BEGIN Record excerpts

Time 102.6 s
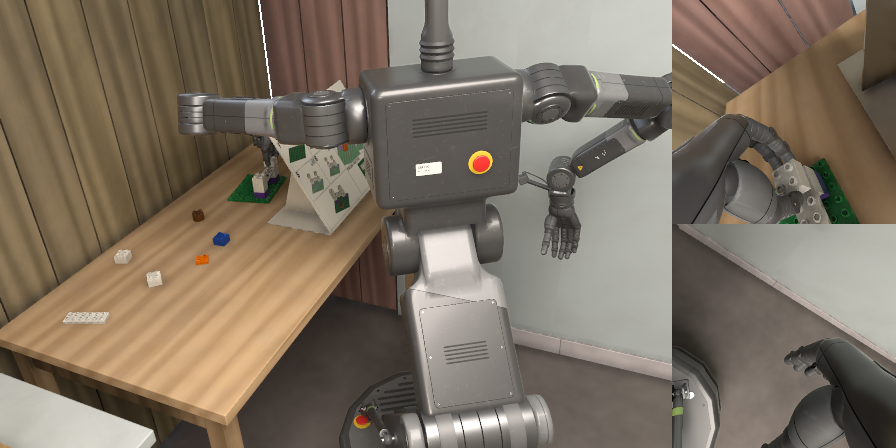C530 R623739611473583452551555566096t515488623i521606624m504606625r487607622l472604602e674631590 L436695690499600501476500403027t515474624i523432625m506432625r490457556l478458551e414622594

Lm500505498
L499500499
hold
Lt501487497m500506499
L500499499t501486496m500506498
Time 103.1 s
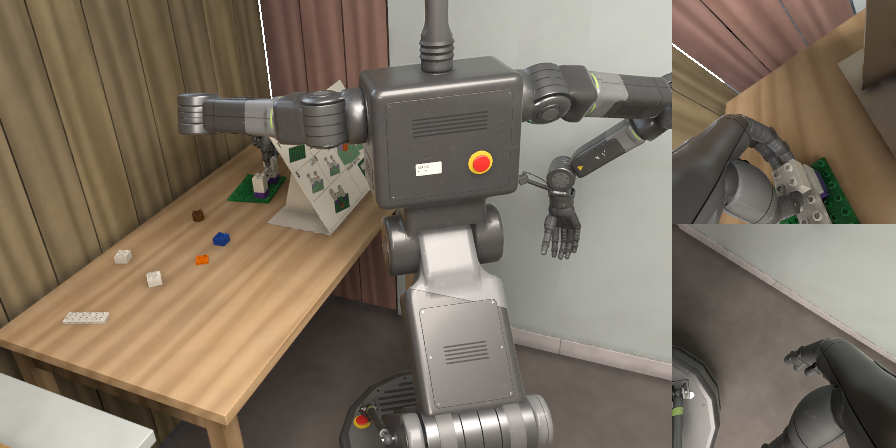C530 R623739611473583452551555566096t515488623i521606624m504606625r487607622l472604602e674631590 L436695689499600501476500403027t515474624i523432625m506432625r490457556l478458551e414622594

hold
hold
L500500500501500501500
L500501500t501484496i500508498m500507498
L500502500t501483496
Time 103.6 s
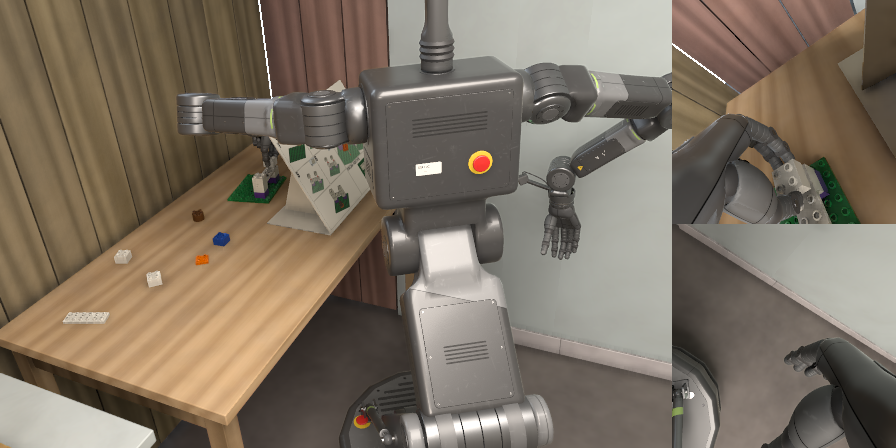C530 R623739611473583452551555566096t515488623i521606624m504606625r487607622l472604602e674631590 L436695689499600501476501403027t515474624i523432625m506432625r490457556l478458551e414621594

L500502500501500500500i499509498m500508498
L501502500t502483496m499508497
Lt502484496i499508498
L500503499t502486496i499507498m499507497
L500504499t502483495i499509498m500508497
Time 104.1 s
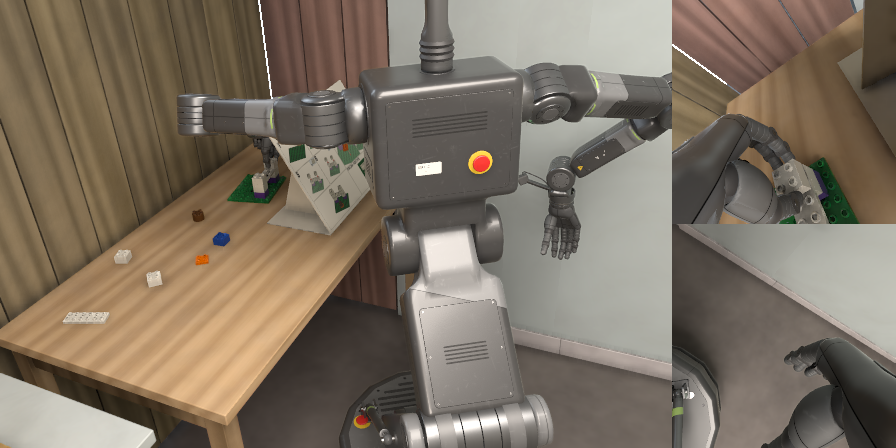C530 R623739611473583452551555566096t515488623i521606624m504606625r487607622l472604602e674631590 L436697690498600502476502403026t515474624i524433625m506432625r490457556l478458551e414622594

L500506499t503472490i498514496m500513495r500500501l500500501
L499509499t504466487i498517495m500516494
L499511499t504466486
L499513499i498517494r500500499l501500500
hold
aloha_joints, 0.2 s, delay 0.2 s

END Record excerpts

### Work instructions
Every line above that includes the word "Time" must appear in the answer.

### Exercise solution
Time 102.6 s
Time 103.1 s
Time 103.6 s
Time 104.1 s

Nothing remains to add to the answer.